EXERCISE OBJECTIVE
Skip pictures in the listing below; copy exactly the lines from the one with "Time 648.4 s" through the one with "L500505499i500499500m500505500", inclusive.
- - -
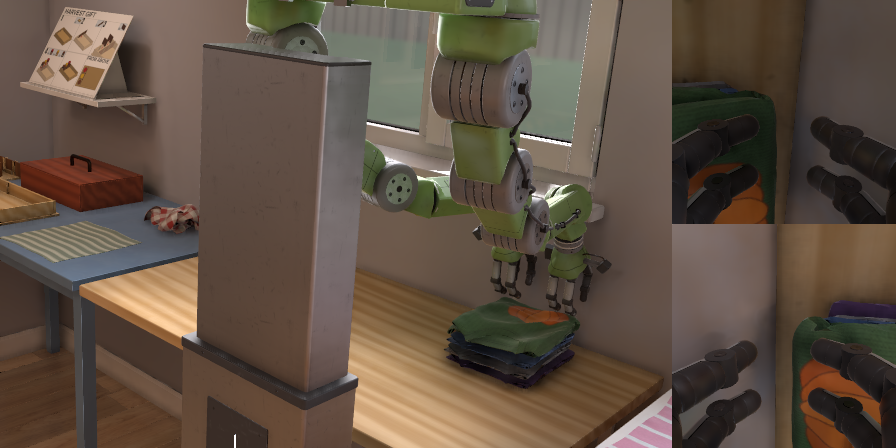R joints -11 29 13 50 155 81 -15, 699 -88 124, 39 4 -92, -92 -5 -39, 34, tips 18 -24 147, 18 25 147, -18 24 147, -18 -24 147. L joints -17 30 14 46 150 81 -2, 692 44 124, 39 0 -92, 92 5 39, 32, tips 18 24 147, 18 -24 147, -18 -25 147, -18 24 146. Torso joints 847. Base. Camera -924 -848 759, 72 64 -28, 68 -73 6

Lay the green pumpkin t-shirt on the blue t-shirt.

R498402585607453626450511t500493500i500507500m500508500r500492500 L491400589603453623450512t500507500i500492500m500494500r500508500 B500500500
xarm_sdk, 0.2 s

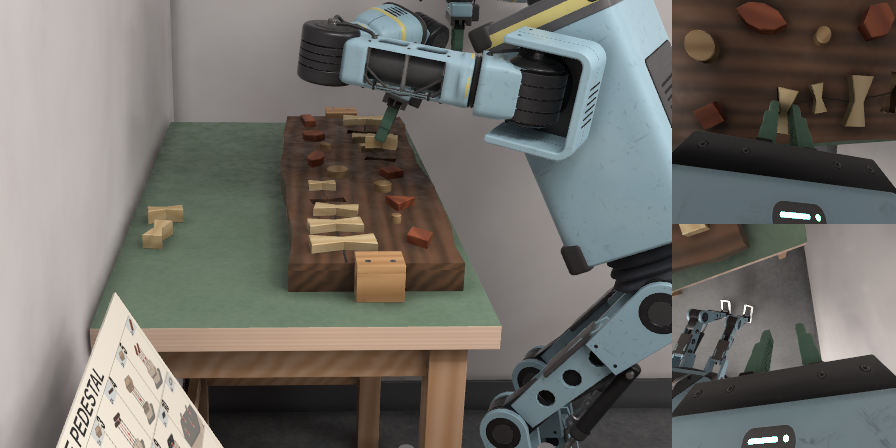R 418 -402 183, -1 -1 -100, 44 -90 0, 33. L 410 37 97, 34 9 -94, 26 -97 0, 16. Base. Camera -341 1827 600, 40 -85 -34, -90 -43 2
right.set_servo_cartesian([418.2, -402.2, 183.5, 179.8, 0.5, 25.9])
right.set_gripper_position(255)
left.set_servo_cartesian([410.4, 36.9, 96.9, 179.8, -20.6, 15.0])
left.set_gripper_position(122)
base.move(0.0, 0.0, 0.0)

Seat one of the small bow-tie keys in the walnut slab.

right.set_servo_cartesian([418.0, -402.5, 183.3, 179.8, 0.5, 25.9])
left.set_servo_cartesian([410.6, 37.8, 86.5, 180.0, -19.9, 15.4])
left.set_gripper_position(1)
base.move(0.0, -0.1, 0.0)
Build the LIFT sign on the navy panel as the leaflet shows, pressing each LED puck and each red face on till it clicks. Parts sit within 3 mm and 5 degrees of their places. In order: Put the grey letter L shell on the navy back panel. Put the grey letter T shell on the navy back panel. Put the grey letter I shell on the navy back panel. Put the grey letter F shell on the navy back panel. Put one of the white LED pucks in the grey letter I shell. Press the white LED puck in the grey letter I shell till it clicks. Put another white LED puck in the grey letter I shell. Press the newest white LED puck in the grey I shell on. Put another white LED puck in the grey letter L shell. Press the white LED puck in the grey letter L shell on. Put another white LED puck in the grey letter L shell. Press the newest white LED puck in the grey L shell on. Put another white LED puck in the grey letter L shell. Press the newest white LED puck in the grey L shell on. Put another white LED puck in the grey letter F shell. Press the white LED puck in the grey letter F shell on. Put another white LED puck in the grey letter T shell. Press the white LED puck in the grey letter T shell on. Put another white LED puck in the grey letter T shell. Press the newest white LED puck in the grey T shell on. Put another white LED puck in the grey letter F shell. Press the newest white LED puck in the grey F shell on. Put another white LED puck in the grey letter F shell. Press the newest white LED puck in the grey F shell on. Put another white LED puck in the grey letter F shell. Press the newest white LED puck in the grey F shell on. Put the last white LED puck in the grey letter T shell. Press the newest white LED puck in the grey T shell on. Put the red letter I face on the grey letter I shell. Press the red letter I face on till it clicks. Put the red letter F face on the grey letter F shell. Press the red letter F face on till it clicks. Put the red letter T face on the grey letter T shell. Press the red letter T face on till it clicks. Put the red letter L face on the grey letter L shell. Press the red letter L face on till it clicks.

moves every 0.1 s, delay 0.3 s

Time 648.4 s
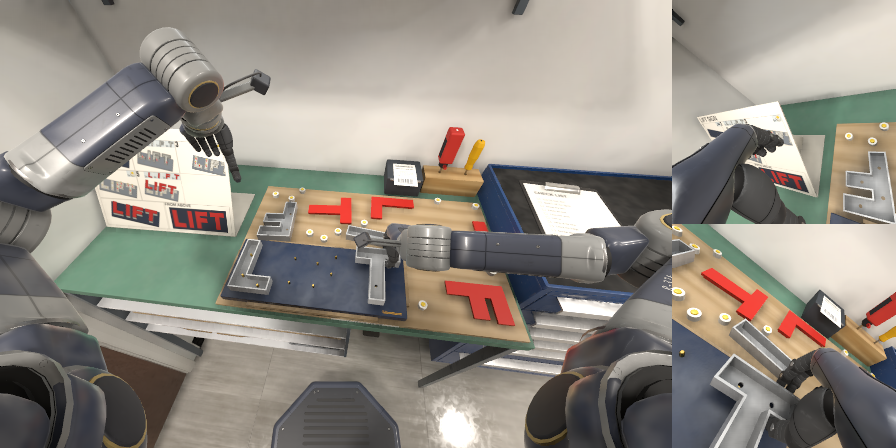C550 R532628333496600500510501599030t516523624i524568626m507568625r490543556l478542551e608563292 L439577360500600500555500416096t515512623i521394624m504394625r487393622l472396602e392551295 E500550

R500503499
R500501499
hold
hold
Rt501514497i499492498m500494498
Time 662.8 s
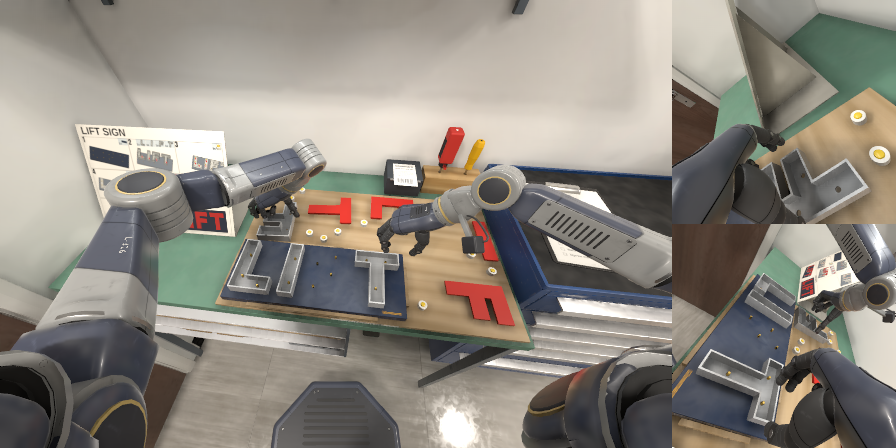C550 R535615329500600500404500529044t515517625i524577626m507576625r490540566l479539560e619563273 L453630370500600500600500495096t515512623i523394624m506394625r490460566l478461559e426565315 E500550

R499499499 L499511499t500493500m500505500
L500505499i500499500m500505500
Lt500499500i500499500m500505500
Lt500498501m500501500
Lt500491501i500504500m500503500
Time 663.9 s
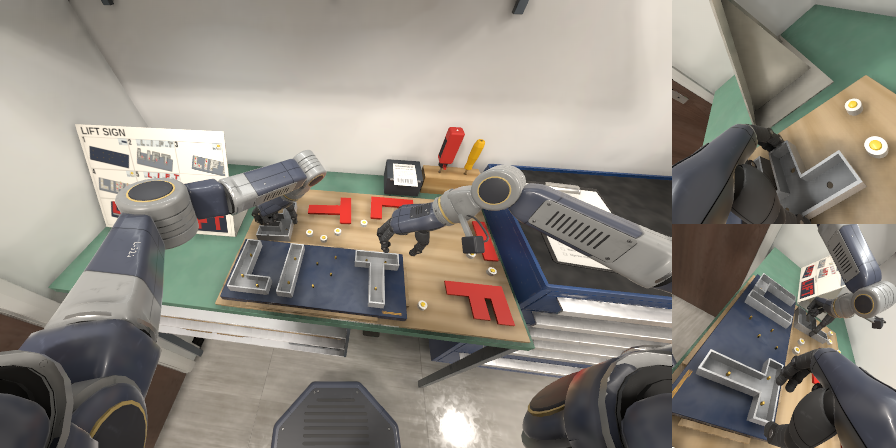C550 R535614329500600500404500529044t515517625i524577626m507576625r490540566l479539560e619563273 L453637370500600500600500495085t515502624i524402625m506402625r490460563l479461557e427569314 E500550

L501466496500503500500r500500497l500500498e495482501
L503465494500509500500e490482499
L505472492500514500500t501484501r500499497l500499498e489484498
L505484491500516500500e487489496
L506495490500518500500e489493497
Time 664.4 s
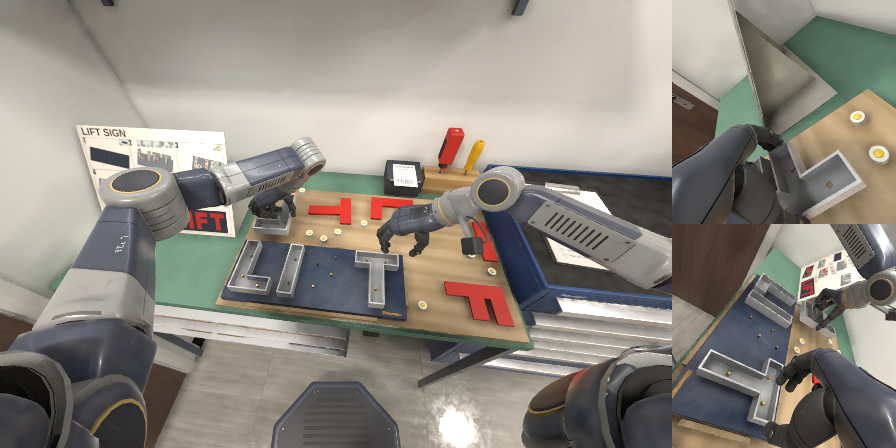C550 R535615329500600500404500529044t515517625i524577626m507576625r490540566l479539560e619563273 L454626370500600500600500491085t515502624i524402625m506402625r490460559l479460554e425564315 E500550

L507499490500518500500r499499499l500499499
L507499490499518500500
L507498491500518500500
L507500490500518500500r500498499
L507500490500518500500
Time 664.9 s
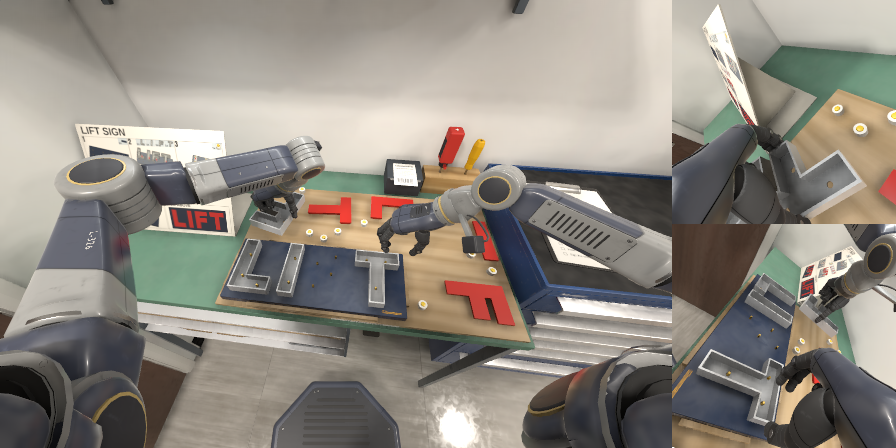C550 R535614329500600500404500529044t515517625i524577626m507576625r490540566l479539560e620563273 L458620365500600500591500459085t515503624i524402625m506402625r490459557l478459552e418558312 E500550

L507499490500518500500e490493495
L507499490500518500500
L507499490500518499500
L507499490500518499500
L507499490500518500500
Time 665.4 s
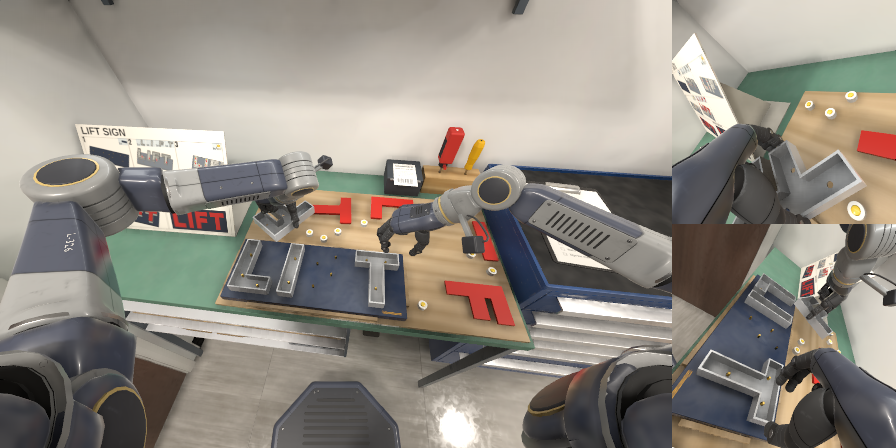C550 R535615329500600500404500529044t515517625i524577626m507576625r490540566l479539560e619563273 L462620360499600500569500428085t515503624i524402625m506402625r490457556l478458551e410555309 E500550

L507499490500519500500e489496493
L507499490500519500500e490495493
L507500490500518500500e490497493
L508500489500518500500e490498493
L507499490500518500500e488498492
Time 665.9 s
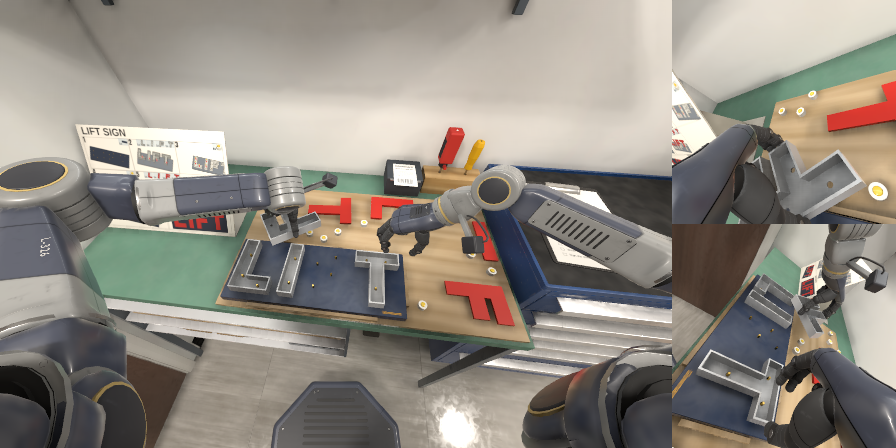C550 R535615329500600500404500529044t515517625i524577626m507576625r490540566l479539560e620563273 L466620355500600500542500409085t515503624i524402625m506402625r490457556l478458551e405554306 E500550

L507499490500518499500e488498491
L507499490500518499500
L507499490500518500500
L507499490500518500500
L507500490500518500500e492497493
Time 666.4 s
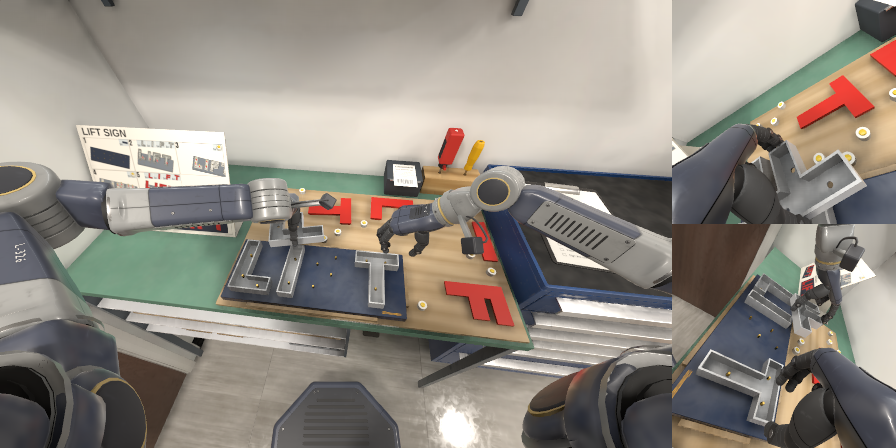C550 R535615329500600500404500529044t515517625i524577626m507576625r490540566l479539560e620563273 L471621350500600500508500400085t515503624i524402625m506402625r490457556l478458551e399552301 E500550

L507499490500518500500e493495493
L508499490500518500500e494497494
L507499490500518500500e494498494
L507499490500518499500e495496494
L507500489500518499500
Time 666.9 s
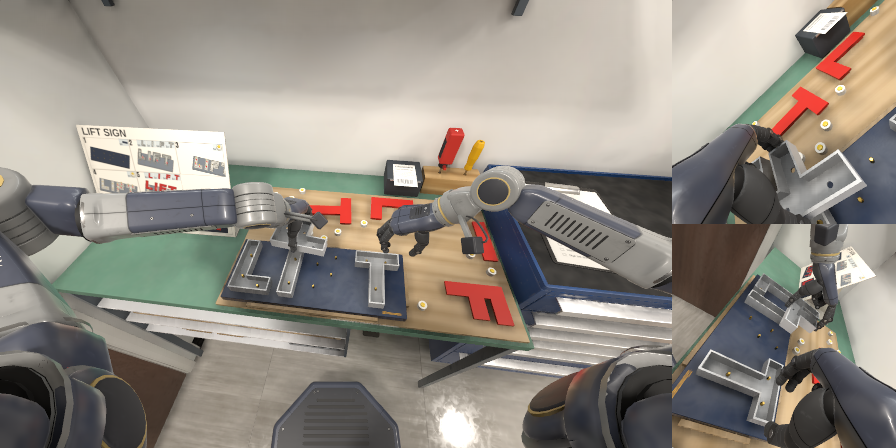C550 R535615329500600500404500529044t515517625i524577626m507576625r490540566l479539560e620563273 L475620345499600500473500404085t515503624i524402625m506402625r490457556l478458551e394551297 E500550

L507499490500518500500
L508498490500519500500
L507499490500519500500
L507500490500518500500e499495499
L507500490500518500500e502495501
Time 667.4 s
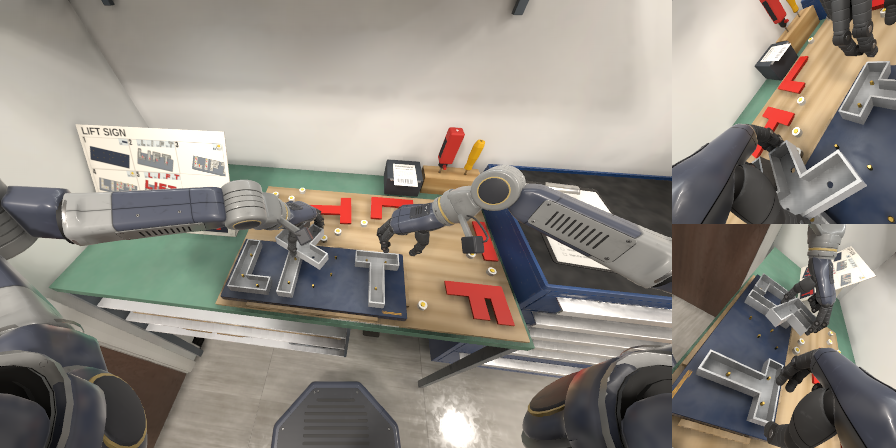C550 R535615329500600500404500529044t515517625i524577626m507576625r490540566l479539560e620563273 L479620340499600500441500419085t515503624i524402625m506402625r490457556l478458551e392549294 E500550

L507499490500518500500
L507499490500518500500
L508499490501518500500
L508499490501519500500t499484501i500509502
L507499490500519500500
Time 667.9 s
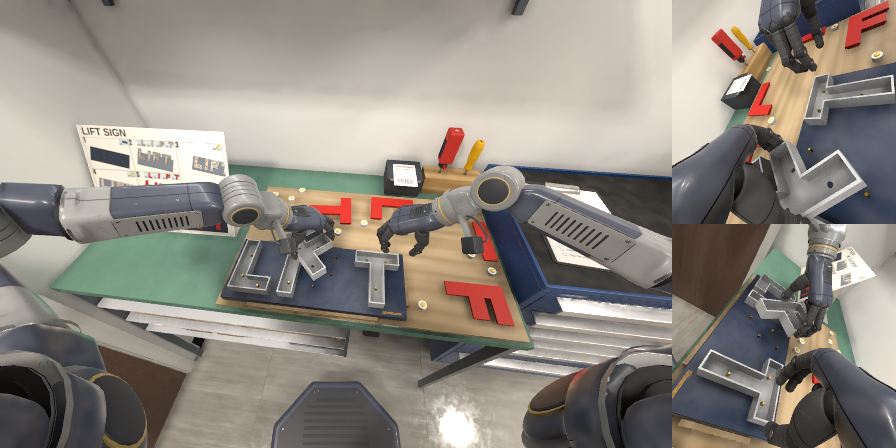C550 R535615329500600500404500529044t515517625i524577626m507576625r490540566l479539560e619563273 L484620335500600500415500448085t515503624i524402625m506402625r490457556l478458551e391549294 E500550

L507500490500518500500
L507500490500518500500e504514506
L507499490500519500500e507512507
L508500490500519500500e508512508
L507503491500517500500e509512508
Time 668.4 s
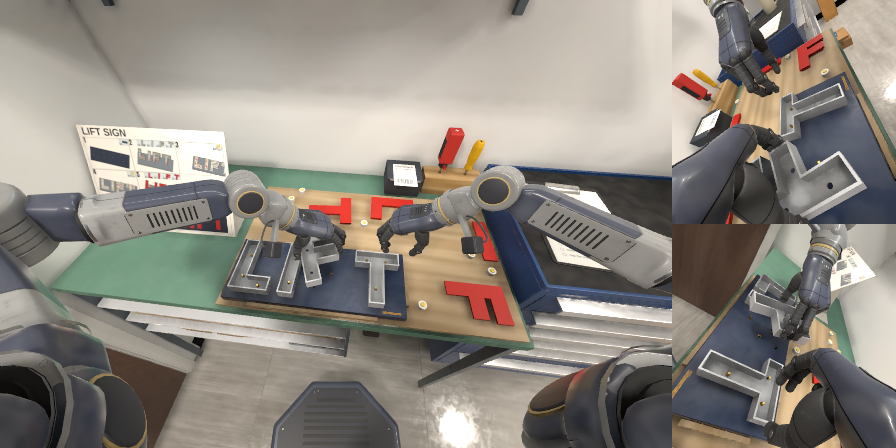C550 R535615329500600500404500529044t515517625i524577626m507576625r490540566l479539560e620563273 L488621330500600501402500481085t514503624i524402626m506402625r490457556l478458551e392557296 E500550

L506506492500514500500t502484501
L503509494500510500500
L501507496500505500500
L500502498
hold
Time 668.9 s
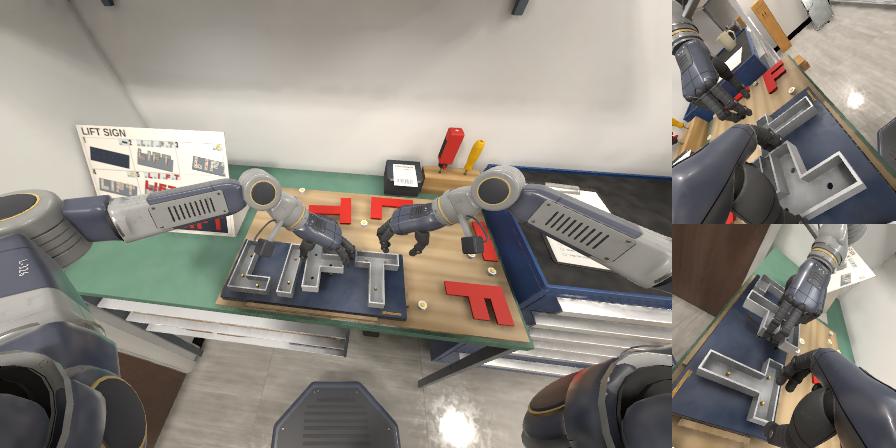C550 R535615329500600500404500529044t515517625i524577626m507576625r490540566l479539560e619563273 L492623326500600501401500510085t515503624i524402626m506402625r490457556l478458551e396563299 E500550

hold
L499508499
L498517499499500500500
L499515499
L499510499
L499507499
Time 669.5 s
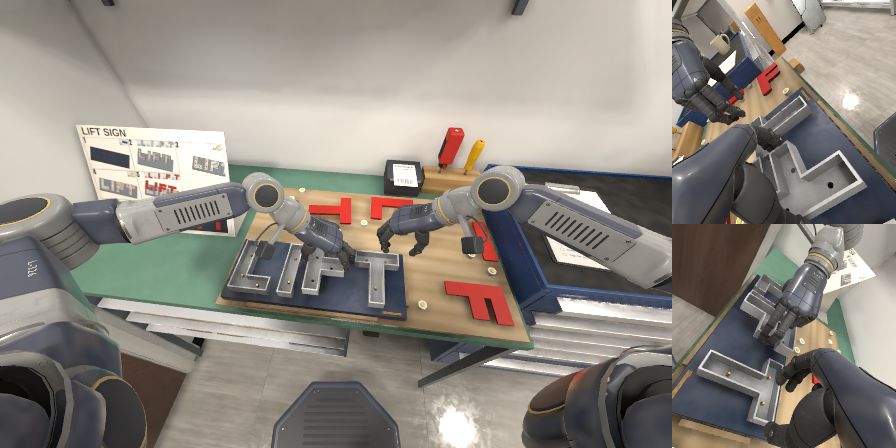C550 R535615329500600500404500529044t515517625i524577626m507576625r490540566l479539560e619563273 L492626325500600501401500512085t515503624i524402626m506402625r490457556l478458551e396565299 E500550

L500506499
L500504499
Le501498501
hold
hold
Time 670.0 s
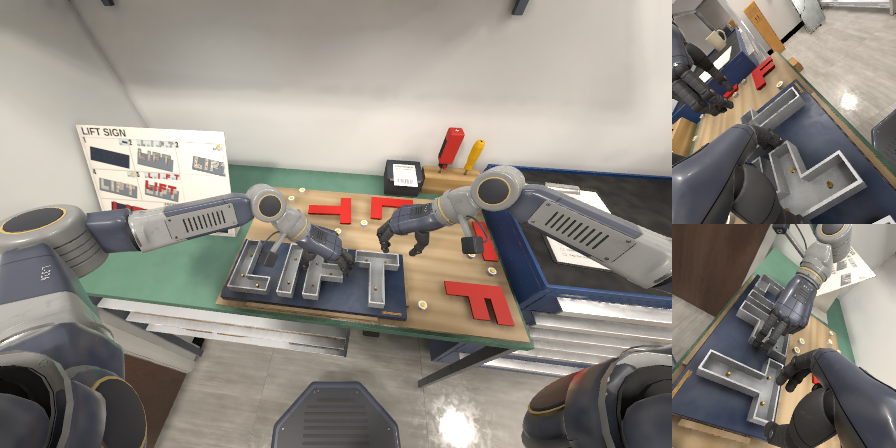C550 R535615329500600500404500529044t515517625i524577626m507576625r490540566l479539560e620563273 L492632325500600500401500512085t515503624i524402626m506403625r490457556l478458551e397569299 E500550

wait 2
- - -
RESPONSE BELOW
Time 648.4 s
C550 R532628333496600500510501599030t516523624i524568626m507568625r490543556l478542551e608563292 L439577360500600500555500416096t515512623i521394624m504394625r487393622l472396602e392551295 E500550

R500503499
R500501499
hold
hold
Rt501514497i499492498m500494498
Time 662.8 s
C550 R535615329500600500404500529044t515517625i524577626m507576625r490540566l479539560e619563273 L453630370500600500600500495096t515512623i523394624m506394625r490460566l478461559e426565315 E500550

R499499499 L499511499t500493500m500505500
L500505499i500499500m500505500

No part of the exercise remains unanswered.